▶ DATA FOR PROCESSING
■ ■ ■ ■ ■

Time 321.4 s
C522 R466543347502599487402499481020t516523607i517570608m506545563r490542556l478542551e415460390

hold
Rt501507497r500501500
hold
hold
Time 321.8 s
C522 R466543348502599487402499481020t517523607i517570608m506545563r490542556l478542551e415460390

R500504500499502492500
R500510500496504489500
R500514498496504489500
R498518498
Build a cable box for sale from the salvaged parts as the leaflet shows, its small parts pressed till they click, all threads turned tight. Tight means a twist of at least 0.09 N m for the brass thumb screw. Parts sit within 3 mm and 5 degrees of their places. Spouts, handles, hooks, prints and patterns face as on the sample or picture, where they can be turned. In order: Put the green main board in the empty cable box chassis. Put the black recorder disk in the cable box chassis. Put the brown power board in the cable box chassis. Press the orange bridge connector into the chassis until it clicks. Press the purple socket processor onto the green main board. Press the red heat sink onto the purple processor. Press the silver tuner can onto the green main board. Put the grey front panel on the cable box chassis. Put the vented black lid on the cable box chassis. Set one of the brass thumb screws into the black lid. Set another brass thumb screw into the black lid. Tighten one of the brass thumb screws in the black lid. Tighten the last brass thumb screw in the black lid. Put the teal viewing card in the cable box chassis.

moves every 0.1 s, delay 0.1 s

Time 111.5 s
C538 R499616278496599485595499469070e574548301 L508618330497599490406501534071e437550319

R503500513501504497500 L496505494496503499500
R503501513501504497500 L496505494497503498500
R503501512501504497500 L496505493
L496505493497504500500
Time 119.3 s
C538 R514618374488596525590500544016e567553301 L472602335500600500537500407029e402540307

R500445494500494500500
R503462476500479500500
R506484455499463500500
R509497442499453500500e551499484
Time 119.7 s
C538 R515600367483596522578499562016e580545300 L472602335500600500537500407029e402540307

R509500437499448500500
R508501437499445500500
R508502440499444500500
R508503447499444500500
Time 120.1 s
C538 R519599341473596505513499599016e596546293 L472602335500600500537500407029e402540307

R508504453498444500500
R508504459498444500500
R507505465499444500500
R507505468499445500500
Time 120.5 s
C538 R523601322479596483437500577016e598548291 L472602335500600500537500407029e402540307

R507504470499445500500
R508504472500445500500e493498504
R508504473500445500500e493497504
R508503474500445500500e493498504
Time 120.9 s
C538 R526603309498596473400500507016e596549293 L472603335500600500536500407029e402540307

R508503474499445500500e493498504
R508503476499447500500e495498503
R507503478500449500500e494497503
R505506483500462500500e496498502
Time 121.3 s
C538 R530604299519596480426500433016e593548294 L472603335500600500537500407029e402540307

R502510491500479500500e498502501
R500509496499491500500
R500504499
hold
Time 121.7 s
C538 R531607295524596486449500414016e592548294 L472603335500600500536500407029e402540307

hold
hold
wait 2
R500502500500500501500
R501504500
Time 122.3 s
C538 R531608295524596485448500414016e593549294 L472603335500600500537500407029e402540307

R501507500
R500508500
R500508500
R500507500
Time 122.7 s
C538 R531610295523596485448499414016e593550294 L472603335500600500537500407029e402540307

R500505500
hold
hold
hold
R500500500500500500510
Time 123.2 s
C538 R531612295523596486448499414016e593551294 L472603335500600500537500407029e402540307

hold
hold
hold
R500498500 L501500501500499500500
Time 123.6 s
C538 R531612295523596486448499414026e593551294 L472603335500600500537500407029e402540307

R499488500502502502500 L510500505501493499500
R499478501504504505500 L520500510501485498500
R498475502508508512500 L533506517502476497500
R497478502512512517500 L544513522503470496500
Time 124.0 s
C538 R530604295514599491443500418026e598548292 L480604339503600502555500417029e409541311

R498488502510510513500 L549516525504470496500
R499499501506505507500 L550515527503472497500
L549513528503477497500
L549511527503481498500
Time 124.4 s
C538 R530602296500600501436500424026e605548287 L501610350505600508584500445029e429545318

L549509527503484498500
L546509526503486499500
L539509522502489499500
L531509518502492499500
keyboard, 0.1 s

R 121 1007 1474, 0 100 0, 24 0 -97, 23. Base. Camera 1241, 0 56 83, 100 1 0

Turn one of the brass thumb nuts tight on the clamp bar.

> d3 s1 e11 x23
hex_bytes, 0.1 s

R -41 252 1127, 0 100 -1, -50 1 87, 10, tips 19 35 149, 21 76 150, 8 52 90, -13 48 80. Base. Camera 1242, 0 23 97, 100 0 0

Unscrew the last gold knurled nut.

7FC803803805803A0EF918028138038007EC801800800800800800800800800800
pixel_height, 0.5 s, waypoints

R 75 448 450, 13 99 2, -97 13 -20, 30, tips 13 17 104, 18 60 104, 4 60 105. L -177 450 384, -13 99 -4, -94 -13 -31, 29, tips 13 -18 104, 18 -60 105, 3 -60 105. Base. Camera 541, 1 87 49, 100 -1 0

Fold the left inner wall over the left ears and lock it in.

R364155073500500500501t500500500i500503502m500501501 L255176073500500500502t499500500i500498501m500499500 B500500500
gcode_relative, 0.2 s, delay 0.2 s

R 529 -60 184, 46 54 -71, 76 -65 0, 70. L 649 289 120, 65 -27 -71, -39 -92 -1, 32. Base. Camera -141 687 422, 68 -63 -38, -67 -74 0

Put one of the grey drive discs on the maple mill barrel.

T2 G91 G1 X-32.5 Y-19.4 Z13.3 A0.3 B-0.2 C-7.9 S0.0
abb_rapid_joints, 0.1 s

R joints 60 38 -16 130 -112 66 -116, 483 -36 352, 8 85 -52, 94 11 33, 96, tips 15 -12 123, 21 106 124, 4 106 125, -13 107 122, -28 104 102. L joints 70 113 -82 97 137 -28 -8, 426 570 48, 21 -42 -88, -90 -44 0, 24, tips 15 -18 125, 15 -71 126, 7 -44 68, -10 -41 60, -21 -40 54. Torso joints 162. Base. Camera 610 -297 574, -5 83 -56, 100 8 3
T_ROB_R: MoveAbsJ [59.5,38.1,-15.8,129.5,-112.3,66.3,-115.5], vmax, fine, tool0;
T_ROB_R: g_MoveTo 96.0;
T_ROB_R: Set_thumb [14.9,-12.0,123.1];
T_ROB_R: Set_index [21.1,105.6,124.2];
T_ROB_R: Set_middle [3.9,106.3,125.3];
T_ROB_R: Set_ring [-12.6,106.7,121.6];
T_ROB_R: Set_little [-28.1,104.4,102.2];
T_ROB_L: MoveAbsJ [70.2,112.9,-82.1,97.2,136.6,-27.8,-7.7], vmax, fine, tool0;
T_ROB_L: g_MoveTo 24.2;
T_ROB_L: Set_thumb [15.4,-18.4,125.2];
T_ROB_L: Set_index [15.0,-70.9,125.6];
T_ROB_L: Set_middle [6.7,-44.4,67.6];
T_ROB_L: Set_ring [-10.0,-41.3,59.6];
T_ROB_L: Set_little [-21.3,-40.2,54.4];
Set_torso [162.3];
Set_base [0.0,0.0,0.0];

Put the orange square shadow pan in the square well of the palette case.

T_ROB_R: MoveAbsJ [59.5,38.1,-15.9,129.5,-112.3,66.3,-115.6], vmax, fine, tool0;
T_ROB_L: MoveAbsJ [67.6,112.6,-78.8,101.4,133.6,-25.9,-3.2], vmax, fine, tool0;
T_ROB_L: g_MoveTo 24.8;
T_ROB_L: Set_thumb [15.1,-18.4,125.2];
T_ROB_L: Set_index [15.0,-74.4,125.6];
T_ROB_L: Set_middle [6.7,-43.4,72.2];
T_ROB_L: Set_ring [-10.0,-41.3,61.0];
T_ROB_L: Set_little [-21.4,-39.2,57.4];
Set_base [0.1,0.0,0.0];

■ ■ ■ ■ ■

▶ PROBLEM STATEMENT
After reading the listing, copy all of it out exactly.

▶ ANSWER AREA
Time 321.4 s
C522 R466543347502599487402499481020t516523607i517570608m506545563r490542556l478542551e415460390

hold
Rt501507497r500501500
hold
hold
Time 321.8 s
C522 R466543348502599487402499481020t517523607i517570608m506545563r490542556l478542551e415460390

R500504500499502492500
R500510500496504489500
R500514498496504489500
R498518498
Build a cable box for sale from the salvaged parts as the leaflet shows, its small parts pressed till they click, all threads turned tight. Tight means a twist of at least 0.09 N m for the brass thumb screw. Parts sit within 3 mm and 5 degrees of their places. Spouts, handles, hooks, prints and patterns face as on the sample or picture, where they can be turned. In order: Put the green main board in the empty cable box chassis. Put the black recorder disk in the cable box chassis. Put the brown power board in the cable box chassis. Press the orange bridge connector into the chassis until it clicks. Press the purple socket processor onto the green main board. Press the red heat sink onto the purple processor. Press the silver tuner can onto the green main board. Put the grey front panel on the cable box chassis. Put the vented black lid on the cable box chassis. Set one of the brass thumb screws into the black lid. Set another brass thumb screw into the black lid. Tighten one of the brass thumb screws in the black lid. Tighten the last brass thumb screw in the black lid. Put the teal viewing card in the cable box chassis.

moves every 0.1 s, delay 0.1 s

Time 111.5 s
C538 R499616278496599485595499469070e574548301 L508618330497599490406501534071e437550319

R503500513501504497500 L496505494496503499500
R503501513501504497500 L496505494497503498500
R503501512501504497500 L496505493
L496505493497504500500
Time 119.3 s
C538 R514618374488596525590500544016e567553301 L472602335500600500537500407029e402540307

R500445494500494500500
R503462476500479500500
R506484455499463500500
R509497442499453500500e551499484
Time 119.7 s
C538 R515600367483596522578499562016e580545300 L472602335500600500537500407029e402540307

R509500437499448500500
R508501437499445500500
R508502440499444500500
R508503447499444500500
Time 120.1 s
C538 R519599341473596505513499599016e596546293 L472602335500600500537500407029e402540307

R508504453498444500500
R508504459498444500500
R507505465499444500500
R507505468499445500500
Time 120.5 s
C538 R523601322479596483437500577016e598548291 L472602335500600500537500407029e402540307

R507504470499445500500
R508504472500445500500e493498504
R508504473500445500500e493497504
R508503474500445500500e493498504
Time 120.9 s
C538 R526603309498596473400500507016e596549293 L472603335500600500536500407029e402540307

R508503474499445500500e493498504
R508503476499447500500e495498503
R507503478500449500500e494497503
R505506483500462500500e496498502
Time 121.3 s
C538 R530604299519596480426500433016e593548294 L472603335500600500537500407029e402540307

R502510491500479500500e498502501
R500509496499491500500
R500504499
hold
Time 121.7 s
C538 R531607295524596486449500414016e592548294 L472603335500600500536500407029e402540307

hold
hold
wait 2
R500502500500500501500
R501504500
Time 122.3 s
C538 R531608295524596485448500414016e593549294 L472603335500600500537500407029e402540307

R501507500
R500508500
R500508500
R500507500
Time 122.7 s
C538 R531610295523596485448499414016e593550294 L472603335500600500537500407029e402540307

R500505500
hold
hold
hold
R500500500500500500510
Time 123.2 s
C538 R531612295523596486448499414016e593551294 L472603335500600500537500407029e402540307

hold
hold
hold
R500498500 L501500501500499500500
Time 123.6 s
C538 R531612295523596486448499414026e593551294 L472603335500600500537500407029e402540307

R499488500502502502500 L510500505501493499500
R499478501504504505500 L520500510501485498500
R498475502508508512500 L533506517502476497500
R497478502512512517500 L544513522503470496500
Time 124.0 s
C538 R530604295514599491443500418026e598548292 L480604339503600502555500417029e409541311

R498488502510510513500 L549516525504470496500
R499499501506505507500 L550515527503472497500
L549513528503477497500
L549511527503481498500
Time 124.4 s
C538 R530602296500600501436500424026e605548287 L501610350505600508584500445029e429545318

L549509527503484498500
L546509526503486499500
L539509522502489499500
L531509518502492499500
keyboard, 0.1 s

R 121 1007 1474, 0 100 0, 24 0 -97, 23. Base. Camera 1241, 0 56 83, 100 1 0

Turn one of the brass thumb nuts tight on the clamp bar.

> d3 s1 e11 x23
hex_bytes, 0.1 s

R -41 252 1127, 0 100 -1, -50 1 87, 10, tips 19 35 149, 21 76 150, 8 52 90, -13 48 80. Base. Camera 1242, 0 23 97, 100 0 0

Unscrew the last gold knurled nut.

7FC803803805803A0EF918028138038007EC801800800800800800800800800800
pixel_height, 0.5 s, waypoints

R 75 448 450, 13 99 2, -97 13 -20, 30, tips 13 17 104, 18 60 104, 4 60 105. L -177 450 384, -13 99 -4, -94 -13 -31, 29, tips 13 -18 104, 18 -60 105, 3 -60 105. Base. Camera 541, 1 87 49, 100 -1 0

Fold the left inner wall over the left ears and lock it in.

R364155073500500500501t500500500i500503502m500501501 L255176073500500500502t499500500i500498501m500499500 B500500500
gcode_relative, 0.2 s, delay 0.2 s

R 529 -60 184, 46 54 -71, 76 -65 0, 70. L 649 289 120, 65 -27 -71, -39 -92 -1, 32. Base. Camera -141 687 422, 68 -63 -38, -67 -74 0

Put one of the grey drive discs on the maple mill barrel.

T2 G91 G1 X-32.5 Y-19.4 Z13.3 A0.3 B-0.2 C-7.9 S0.0
abb_rapid_joints, 0.1 s

R joints 60 38 -16 130 -112 66 -116, 483 -36 352, 8 85 -52, 94 11 33, 96, tips 15 -12 123, 21 106 124, 4 106 125, -13 107 122, -28 104 102. L joints 70 113 -82 97 137 -28 -8, 426 570 48, 21 -42 -88, -90 -44 0, 24, tips 15 -18 125, 15 -71 126, 7 -44 68, -10 -41 60, -21 -40 54. Torso joints 162. Base. Camera 610 -297 574, -5 83 -56, 100 8 3
T_ROB_R: MoveAbsJ [59.5,38.1,-15.8,129.5,-112.3,66.3,-115.5], vmax, fine, tool0;
T_ROB_R: g_MoveTo 96.0;
T_ROB_R: Set_thumb [14.9,-12.0,123.1];
T_ROB_R: Set_index [21.1,105.6,124.2];
T_ROB_R: Set_middle [3.9,106.3,125.3];
T_ROB_R: Set_ring [-12.6,106.7,121.6];
T_ROB_R: Set_little [-28.1,104.4,102.2];
T_ROB_L: MoveAbsJ [70.2,112.9,-82.1,97.2,136.6,-27.8,-7.7], vmax, fine, tool0;
T_ROB_L: g_MoveTo 24.2;
T_ROB_L: Set_thumb [15.4,-18.4,125.2];
T_ROB_L: Set_index [15.0,-70.9,125.6];
T_ROB_L: Set_middle [6.7,-44.4,67.6];
T_ROB_L: Set_ring [-10.0,-41.3,59.6];
T_ROB_L: Set_little [-21.3,-40.2,54.4];
Set_torso [162.3];
Set_base [0.0,0.0,0.0];

Put the orange square shadow pan in the square well of the palette case.

T_ROB_R: MoveAbsJ [59.5,38.1,-15.9,129.5,-112.3,66.3,-115.6], vmax, fine, tool0;
T_ROB_L: MoveAbsJ [67.6,112.6,-78.8,101.4,133.6,-25.9,-3.2], vmax, fine, tool0;
T_ROB_L: g_MoveTo 24.8;
T_ROB_L: Set_thumb [15.1,-18.4,125.2];
T_ROB_L: Set_index [15.0,-74.4,125.6];
T_ROB_L: Set_middle [6.7,-43.4,72.2];
T_ROB_L: Set_ring [-10.0,-41.3,61.0];
T_ROB_L: Set_little [-21.4,-39.2,57.4];
Set_base [0.1,0.0,0.0];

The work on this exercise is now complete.